The Rising Stars Of Singapore’s Alternative Protein Scene
By: Green is the New Black
Shiok Meats and Karana named rising stars of Singapore’s Alternative Protein Scene
1. Shellfish? More like ‘cell’ fish: Shiok Meats
The alternative protein market is dominated by companies making burger patties and sausages, but seafood was uncharted territory until the female-founded startup Shiok Meats took it on. The team’s objective is to shake up the conventional seafood farming sector by creating cell-based crustaceans.
When Dr. Sandhya Sririham saw shrimp being farmed in sewage and washed with bleach, she was inspired to start the company alongside Dr. Ka Yi Ling. Not only have problematic agricultural methods attracted attention to the need for an alternate supply, but so have concerns like the destruction of mangroves and the use of slave labour.
At the present, 1 kilogramme of lab-grown shrimp costs roughly US$5000. Sririham intends to cut the cost to roughly US$50 in order to make it more accessible. They expect prices to decrease more as the firm increases its manufacturing. Supported by a spectacular variety of investors, Shiok Meats has closed a US$3 million bridge fundraising round in early July of 2020.
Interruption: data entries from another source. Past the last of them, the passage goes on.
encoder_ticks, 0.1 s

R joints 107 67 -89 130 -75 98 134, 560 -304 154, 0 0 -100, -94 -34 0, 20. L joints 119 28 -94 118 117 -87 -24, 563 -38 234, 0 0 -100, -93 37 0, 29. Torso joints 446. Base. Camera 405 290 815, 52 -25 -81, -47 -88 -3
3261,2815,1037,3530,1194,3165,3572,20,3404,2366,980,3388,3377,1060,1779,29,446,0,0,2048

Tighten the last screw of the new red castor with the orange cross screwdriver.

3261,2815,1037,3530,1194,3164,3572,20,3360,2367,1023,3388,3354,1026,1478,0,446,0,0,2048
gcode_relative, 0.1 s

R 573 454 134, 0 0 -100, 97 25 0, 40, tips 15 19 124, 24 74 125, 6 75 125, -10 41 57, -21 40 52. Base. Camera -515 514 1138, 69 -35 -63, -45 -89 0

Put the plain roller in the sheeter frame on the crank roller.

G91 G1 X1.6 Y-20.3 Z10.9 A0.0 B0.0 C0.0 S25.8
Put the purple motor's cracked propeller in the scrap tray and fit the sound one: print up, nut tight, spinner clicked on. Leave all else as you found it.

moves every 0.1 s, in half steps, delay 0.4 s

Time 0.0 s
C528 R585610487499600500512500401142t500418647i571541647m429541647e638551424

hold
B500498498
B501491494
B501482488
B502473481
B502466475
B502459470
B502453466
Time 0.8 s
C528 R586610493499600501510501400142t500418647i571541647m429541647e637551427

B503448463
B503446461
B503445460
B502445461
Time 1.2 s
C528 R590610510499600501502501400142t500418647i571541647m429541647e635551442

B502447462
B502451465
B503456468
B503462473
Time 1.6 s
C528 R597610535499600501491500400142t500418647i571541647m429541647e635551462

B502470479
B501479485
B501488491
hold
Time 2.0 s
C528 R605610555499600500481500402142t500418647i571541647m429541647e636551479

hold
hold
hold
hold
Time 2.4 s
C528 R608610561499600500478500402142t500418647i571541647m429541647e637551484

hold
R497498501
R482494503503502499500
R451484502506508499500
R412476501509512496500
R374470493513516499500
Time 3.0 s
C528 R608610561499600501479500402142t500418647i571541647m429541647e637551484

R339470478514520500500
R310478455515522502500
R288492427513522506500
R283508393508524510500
They are intending to build up their first production factory in Singapore to prepare for the commercialization of cultured seafood in the next 2-3 years. Their investors include the CEO of Monde Nissin (the parent company of Quorn, a UK-based meat substitute producer), Y Combinator, a seed money startup accelerator that has previously invested in Twitch and Airbnb, and Big Idea Ventures, a venture capital fund that invests in the most innovative companies working on plant-based food, food technology, and alternative proteins.
3. Jackfruit hijacked: Karana
Karana plans to “re-image Asian cuisine.” Despite how bold the concept is, they might have a good shot. In 2021, they launched their pork alternative made from jackfruit. Those who are turned off by processed plant-based meat or “lab-grown” alternative proteins may be tempted by jackfruit because of its “already meaty texture.” In addition to being inherently pest- and drought-resistant and heat-tolerant, jackfruit is also quite simple to cultivate. As the consequences of the climate crisis and COVID-19 continue to reveal the vulnerability of the present food supply system, this derivative will grow in significance. Since “upwards of 60% of the world’s jackfruit production goes to waste,” there is a plethora of this wonder food available, and Karana is on a mission to bring it to a wider audience.
Karana closed its seed investment round with US$1.7 million in July 2020. Investors include Big Idea Ventures, the Temasek-backed fund devoted to plant-based food, and Germi8, a VC company that specialises in agri-food entrepreneurs. Karana will use the money to introduce its first line of plant-based meats and dim sum goods to the Singapore market, with the Char Siew Bao serving as the flagship item (a traditional barbecue pork bun in Chinese cuisine). According to Crichton, “Asian comfort food” is now their main emphasis. A part of the money will be utilised to boost its R&D capabilities by forming a regional food-tech team.